Amelie Lee ’23
Copy Editor Intern

When Frozen came out in 2013, middle-school me rewatched the movie three times in theaters, enraptured by the unforgettable music and emotional relationship of Anna and Elsa. Sitting in the Claremont movie theater six years later, surrounded by excited college students and a few dressed-up children, those enraptured feelings came back while watching Frozen II, whose gorgeous animation and unexpectedly heavy plot kept college-me just as compelled.

With dramatic family conflict and refreshingly sharp humor, Frozen II delivers what audiences loved from the original: an emotional tale of love, family and talking snowmen. While the story of Frozen didn’t necessarily need to be expanded, Disney’s most recent money-grab still creates a compelling story to watch on the big screen. The movie follows the sisters (Kristen Bell and Idina Menzel), Kristoff (Jonathan Groff), Olaf (Josh Gad) and Sven as they search for answers to Arendelle’s past, raising questions about their country’s treatment of the indiginous tribe Northuldra as they explore a magical forest with hostile nature spirits. While the plot wasn’t nearly as airtight and structured as the original, the additional complexities allow the audience to reconsider the morality of historical leadership—a surprisingly complicated theme in line with more adult Disney works such as “Thor Ragnarok” or “Captain Marvel.”

The first half of the movie was pleasantly paced, allowing the audience to figure out the woods’ mystery along with our beloved characters. Frozen II is visually gorgeous, with red and yellow leaves and icy oceans filling the big screen with truly beautiful animation of the world around Arendelle. I was completely hooked in the enchanted forest and the new characters it presented.

However, as the movie continued, I found myself wishing that some of the storyline were more fleshed out in the second half. As a two hour children’s movie, it’s difficult to expect every plot-point to be addressed, but I left the theater a bit unsatisfied with Kristoff’s character arc, with his problems magically disappearing as the story winds down from its climax. Additionally, while the idea of Arendelle having to sacrifice their country to repair damage to the Northuldra people was brought up, the movie never fully follows through, leaving a confusing moral lesson about reparations and the responsibility of historical predators. Predictably, the talking snowman and magical queen move quickly past this, with Frozen II spending more time on the movie’s sublime soundtrack instead.

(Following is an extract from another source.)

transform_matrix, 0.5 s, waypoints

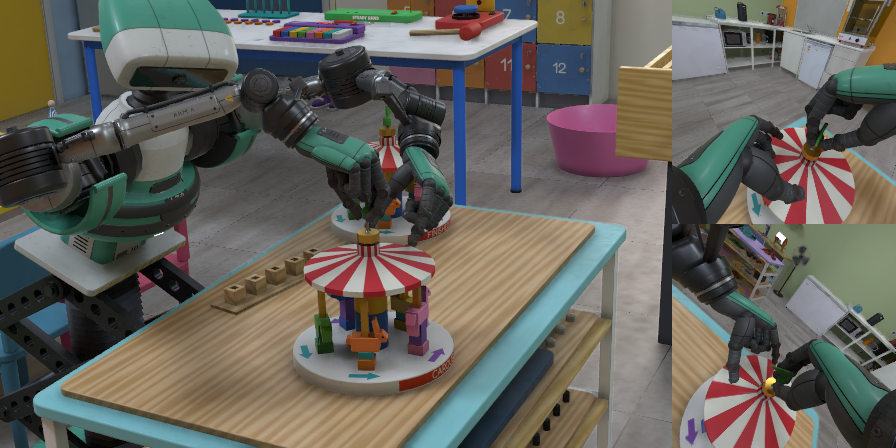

While these new tracks will not become instant classics like “Love is an Open Door” and “Do You Want to Build a Snowman,” the soundtrack of Frozen II doesn’t disappoint, with catchy music that fits the storyline and stays in your head for days afterwards. The movie starts with the enchanting lullaby “All is Found,” setting the stage for Anna and Elsa’s new mystical adventure. “Some Things Never Change” is a fantastic upbeat reintroduction to Arendelle, and Elsa’s two new solos showcase Menzels’ impressive range, rivaling the iconic “Let it Go.” However, Kristoff’s song is by far the most memorable, with “Lost in the Woods” causing non-stop laughter from the audience for the entirety of its performance. A perfectly cheesy 80’s power ballad complete with reindeer backup singers and dramatic boy band poses, the song is perhaps the most enjoyable moment of the entire movie.

Kristoff’s scene is an example of Frozen II’s best quality: its humor. While Olaf was a slightly annoying quirky comic relief in the original, he steals the spotlight in the sequel— every scene he is in is hilarious. From reenacting the entirety of the original movie to his jokes about the crises of adulthood, Olaf is much more than a slapstick sidekick in the new movie, giving the movie’s adult audience witty and existential quips to enjoy.

Overall, Frozen II accomplished what it set out to do, building an intriguing new world for children to see their favorite characters in and painting it’s now-older audience a complex portrait of historical responsibility. While I might not be Disney’s target demographic, Frozen II left me just as excited and unbearably prone to bursting out in song as the first.